In their desire to expand in Asia, US investment banks have little choice but to get into bed with local partners. The most dramatic of the relationships so far forged has been Morgan Stanley's pioneering joint venture with the People's Bank of China. Will it blossom into a lasting and profitable marriage or will cultural clashes turn the partners against each other? Tony Shale reports



China International Capital Corporation (CICC) is China's first international investment bank to receive a licence from the central bank, the People's Bank of China (PBOC). Capitalized at $100 million, it was officially launched at a ceremony in Beijing's Diaoyutai State Guest House last October. It also marks the first time in its 61-year history that Morgan Stanley has entered into a formal joint-venture agreement.

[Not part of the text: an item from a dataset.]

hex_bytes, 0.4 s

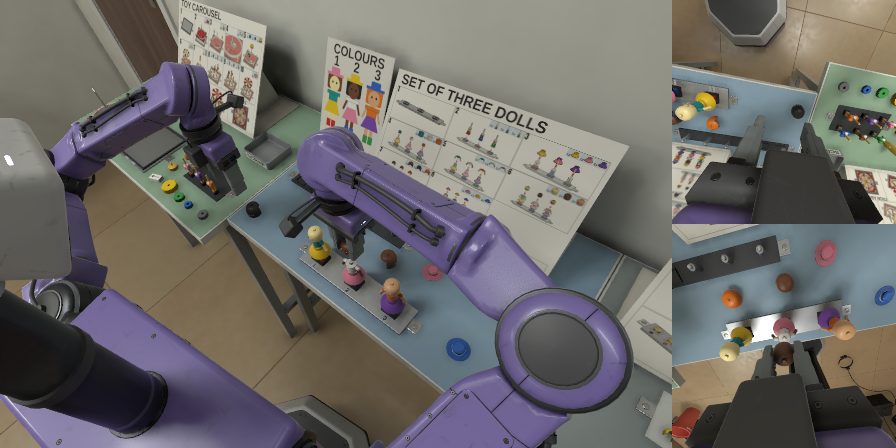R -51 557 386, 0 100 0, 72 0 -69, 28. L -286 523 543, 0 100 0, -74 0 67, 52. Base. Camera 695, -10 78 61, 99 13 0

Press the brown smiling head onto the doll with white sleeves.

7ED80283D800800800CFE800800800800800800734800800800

The Wall Street house broke a lot of its own rules to do so. "Historically we have had no interest in going into developing markets like China which are still largely closed to cross-border investment," says John Wadsworth, chairman of Morgan Stanley Asia in Hong Kong. In almost the same breath he concedes that it is a chancy gamble: "Going ahead with CICC in a climate in which joint ventures are notoriously difficult to get right ... people could almost question our sanity."

While mostly too polite to make such accusations on the record, some observers do query Morgan Stanley's timing. "It looks ambitious at the moment. We believe it is premature to look at joint ventures in China," says Trevor Rowe, chairman and co-chief executive officer of the Asia-Pacific region of Salomon Brothers Hong Kong.